Reputation: 3819
I am currently learning how to work with UTF-XX encoded files and text.
I have this simple example:
std::ifstream ifs;
ifs.open("data/text.txt");
do {
char c;
ifs.get(c);
printf("%x\n", c);
} while (!ifs.eof());
Where the file text.txt
contains the following strings:
yabloko
яблоко
The results looks like this:
79
61
62
6c
6f
6b
6f
a
ffffffd1
ffffff8f
ffffffd0
ffffffb1
ffffffd0
ffffffbb
ffffffd0
ffffffbe
ffffffd0
ffffffba
ffffffd0
ffffffbe
I do understand why I have twice the number of lines for the cyrillic word (because it's UTF-8 encoded and that each character in this case is using 2 bytes), my questions is about what get()
and printf()
are doing. More precisely why is my character c printed out as a int? with the first 3 bytes set to FFF? When I look at the doc for the get()
method I see:
int get();
istream& get (char& c);
I tried both option. I see the first one returns an int. The second takes a char? I am really confused?
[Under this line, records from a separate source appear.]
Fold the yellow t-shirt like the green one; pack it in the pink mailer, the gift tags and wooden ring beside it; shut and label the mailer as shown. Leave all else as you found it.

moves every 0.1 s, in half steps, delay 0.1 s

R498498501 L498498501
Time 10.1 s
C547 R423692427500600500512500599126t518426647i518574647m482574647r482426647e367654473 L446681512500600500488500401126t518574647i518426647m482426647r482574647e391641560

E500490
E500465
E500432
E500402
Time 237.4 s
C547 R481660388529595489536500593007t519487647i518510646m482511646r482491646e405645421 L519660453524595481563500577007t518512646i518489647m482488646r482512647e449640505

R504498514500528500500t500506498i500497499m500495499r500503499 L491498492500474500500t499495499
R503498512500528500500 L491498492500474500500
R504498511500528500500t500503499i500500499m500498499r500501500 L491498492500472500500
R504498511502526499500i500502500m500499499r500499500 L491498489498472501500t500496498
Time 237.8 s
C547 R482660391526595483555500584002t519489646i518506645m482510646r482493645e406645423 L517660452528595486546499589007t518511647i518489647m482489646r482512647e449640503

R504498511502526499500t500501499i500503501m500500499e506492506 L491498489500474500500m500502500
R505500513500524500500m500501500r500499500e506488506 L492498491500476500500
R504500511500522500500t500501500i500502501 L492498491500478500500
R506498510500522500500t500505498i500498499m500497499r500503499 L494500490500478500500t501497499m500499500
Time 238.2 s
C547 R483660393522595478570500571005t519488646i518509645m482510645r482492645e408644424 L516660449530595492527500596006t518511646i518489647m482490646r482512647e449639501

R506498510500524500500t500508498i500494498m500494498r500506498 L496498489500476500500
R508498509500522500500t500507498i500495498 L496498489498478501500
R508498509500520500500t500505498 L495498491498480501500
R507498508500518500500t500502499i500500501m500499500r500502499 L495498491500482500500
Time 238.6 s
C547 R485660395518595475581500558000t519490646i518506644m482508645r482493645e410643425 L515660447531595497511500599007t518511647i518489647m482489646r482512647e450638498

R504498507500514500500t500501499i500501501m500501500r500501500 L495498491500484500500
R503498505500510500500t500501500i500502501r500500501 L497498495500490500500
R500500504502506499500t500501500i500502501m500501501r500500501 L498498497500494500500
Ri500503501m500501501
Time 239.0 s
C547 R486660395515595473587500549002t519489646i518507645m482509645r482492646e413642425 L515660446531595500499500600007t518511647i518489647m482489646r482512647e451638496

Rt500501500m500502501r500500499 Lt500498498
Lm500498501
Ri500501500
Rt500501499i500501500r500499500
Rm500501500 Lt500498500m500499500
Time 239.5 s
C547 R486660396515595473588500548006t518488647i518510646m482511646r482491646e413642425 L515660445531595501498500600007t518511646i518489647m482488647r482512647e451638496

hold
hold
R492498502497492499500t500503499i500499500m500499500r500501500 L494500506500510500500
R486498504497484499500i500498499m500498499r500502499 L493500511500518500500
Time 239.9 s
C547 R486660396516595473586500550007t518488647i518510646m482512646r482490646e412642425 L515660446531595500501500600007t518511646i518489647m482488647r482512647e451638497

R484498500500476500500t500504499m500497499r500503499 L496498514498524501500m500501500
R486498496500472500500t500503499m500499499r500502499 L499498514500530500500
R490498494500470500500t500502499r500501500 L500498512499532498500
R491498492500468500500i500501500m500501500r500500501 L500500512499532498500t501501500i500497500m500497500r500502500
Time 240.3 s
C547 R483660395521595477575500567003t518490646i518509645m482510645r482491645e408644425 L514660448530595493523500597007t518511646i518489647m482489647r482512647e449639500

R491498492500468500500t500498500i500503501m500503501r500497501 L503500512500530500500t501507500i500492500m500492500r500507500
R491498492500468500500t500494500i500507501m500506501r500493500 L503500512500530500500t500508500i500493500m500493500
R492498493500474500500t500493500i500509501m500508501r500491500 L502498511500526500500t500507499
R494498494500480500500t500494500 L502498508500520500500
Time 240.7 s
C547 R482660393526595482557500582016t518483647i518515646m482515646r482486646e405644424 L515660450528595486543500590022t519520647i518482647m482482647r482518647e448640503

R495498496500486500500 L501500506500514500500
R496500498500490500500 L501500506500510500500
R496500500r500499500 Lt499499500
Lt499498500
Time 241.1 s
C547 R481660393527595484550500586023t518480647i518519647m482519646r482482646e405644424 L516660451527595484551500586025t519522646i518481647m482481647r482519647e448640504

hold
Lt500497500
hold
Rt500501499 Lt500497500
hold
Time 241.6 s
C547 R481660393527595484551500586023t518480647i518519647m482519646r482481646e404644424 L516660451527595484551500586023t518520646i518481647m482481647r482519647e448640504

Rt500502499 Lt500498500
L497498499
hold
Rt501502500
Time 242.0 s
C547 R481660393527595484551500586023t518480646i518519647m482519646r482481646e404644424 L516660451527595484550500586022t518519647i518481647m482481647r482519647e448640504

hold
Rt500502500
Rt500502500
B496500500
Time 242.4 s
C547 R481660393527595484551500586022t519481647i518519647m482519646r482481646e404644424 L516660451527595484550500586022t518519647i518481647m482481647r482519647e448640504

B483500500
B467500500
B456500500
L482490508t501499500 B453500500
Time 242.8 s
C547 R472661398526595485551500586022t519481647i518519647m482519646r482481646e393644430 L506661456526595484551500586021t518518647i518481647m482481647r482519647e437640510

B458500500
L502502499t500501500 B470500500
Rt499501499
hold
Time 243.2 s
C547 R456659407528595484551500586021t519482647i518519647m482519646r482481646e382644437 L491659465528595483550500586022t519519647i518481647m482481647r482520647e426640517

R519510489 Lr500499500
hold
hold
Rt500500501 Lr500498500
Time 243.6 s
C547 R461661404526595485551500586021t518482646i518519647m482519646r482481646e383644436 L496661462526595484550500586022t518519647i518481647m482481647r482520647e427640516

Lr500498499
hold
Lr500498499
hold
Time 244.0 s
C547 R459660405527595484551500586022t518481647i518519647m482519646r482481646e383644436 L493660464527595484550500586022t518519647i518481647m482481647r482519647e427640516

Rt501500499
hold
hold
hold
Why would these functions extracts anything else from a file than just a single byte (char) at a time and why is the value for the cyrillic characters printed out as for example ffffffd1
instead of d1
?
Upvotes: 0
Views: 112
Reputation: 136425
More precisely why is my character
c
printed out as aint
?
Because char
is promoted to int
when passed to ...
argument of printf
. On your platform char
is signed, hence all codes above 127 get promoted to a negative int
.
You may like to use %hhx
format specifier to print char
.
int istream::get()
returns an int
rather than char
to be able to distinguish the read character from EOF
. Traits::eof()
is normally int(-1)
. No Unicode character has this code.
Upvotes: 3